As I reflect on the instincts of those who have defended imperialism, I can see how the tool of an alleged “progressive modernity” could be so effective. Those on the receiving end of imperialist adventurism were denied cultural agency, assumed to be incapable of it, and responsible for violence towards the “modernising” forces directed at them.

From the perspective of the British imperialist mind of its time, attitudes to the Irish for example, were never, and could never be, about a people who were equal, had a different culture, or could be trusted in a civilised discourse of equals. From the perspective of the Irish, who had their own ancient language, social and legal systems and a rich monastic contribution to the world, this view had to be resisted.

Some resistance was through an intensified cultural activity, literature, poetry, music and song. Others sought it within the domain of parliaments or through exerting political pressure from engaged emigrant populations in the United States. In other circumstances, the Irish found it through covert and overt violence. Most resorted to available strategies of escape through emigration, or survival within the empire, with a widespread, if suppressed, anger over humiliation experienced or remembered.

Both the imperialists and those they dominated developed a strategy of accommodation. At home in Britain, the imperialist experience was transmitted down through the classes; there was perhaps the glow associated with belonging to a global empire that could distract from problems of class rejection, an unjust society or an exploitative economic system.

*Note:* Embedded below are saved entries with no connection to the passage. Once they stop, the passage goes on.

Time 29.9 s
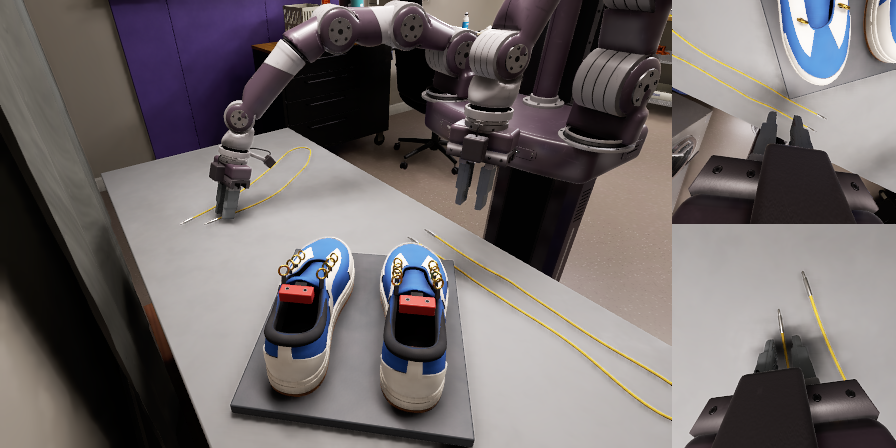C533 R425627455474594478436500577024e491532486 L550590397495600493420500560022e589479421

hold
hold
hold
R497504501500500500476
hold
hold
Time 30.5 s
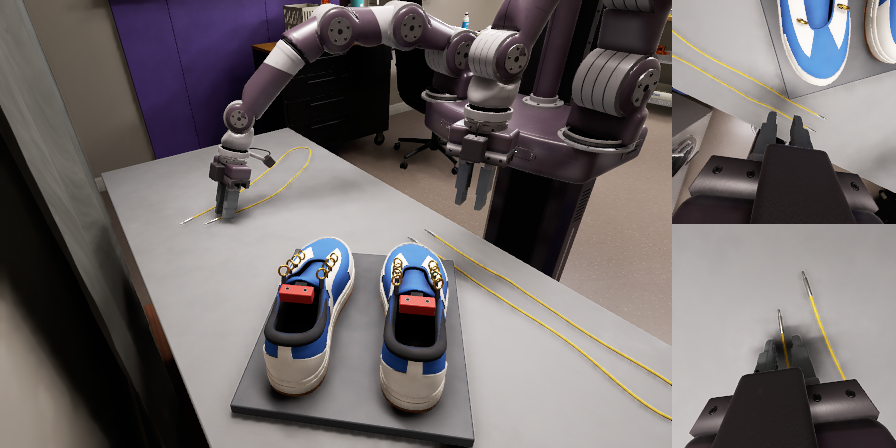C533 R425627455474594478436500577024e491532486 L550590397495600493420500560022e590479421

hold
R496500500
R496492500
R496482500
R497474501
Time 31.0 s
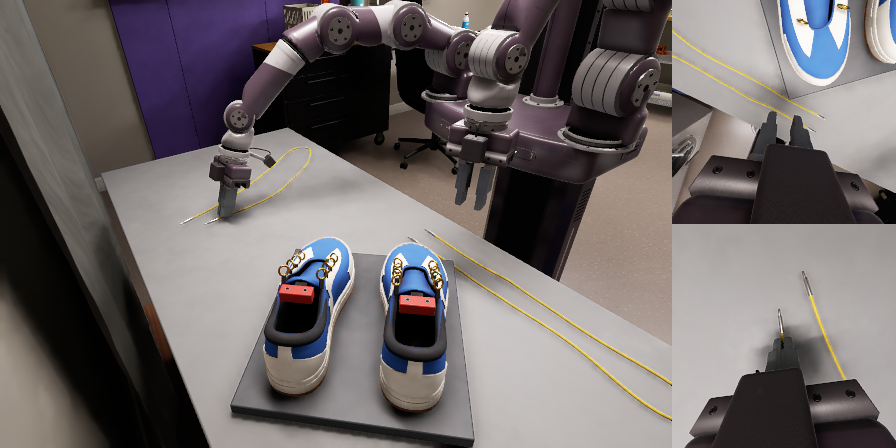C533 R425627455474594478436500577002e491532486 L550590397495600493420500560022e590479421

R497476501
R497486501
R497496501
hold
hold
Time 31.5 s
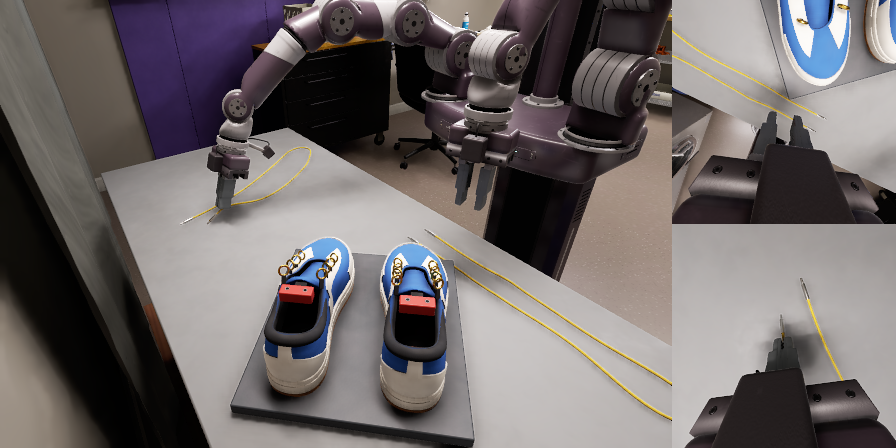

But anti-imperialist struggles weren’t free of the traits of empire either. They also at times lacked a consciousness of class exploitation.

At its core, imperialism involves the making of a number of claims that are invoked to justify its assumptions and practices – including its inherent violence. One of those claims is the assumption of superiority of culture and it is always present in the imperialising project. Forcing an acceptance on those subjugated of the inferiority of their culture as a dominated Other is the reverse side of the coin.

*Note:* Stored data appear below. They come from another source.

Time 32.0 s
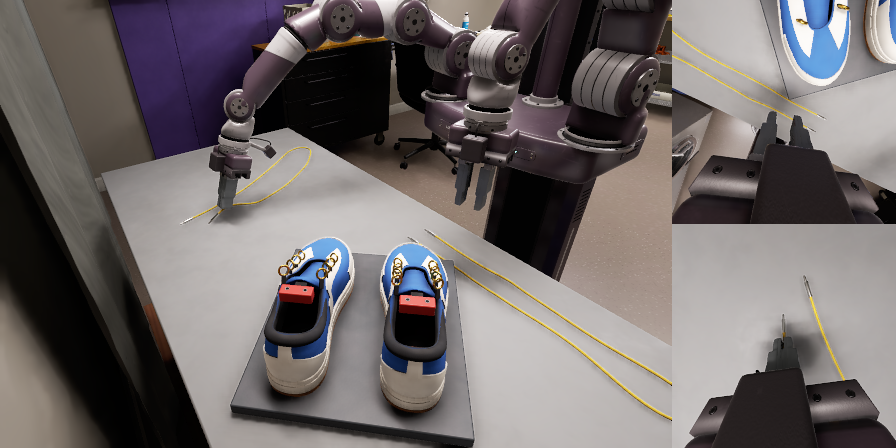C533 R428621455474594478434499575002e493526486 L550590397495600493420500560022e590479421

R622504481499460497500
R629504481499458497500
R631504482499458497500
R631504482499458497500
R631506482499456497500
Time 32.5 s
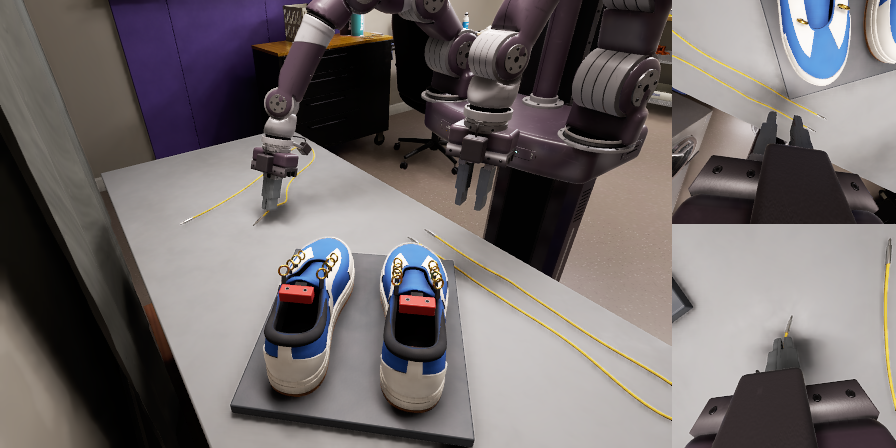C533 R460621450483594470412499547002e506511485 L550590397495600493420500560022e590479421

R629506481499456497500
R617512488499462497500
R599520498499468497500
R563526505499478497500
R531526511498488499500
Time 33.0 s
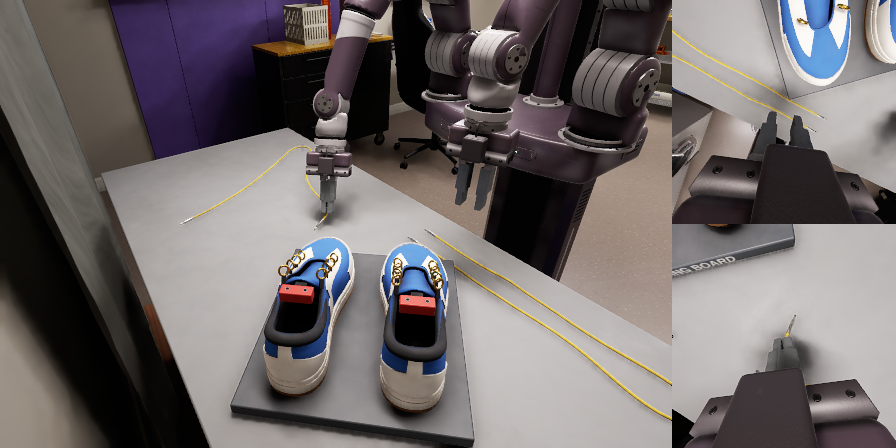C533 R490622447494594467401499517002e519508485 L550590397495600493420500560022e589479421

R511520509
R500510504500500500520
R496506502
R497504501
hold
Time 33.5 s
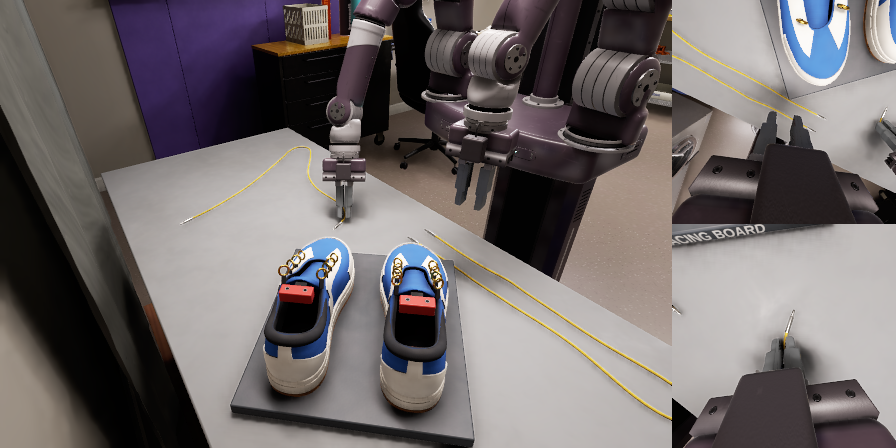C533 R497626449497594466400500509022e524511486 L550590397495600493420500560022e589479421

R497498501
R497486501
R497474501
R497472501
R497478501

Injustices perpetrated in the name of imperialism, and in resistance to it, often had a brutalising effect, leaving a bitter residue of pain and resentment, sometimes passed down through generations and left available to those willing to reignite inherited grievances.

What our current reflection consists of, I suggest, is not the offering of a set of competing rationalisations for different kinds of violence. Instead it is about understanding the contexts in which they occurred.

The rewards for this will come in the form in restoring the connection between moral instinct and public policy. That is an authenticity for which so many of our citizens, on this shared, vulnerable planet, yearn.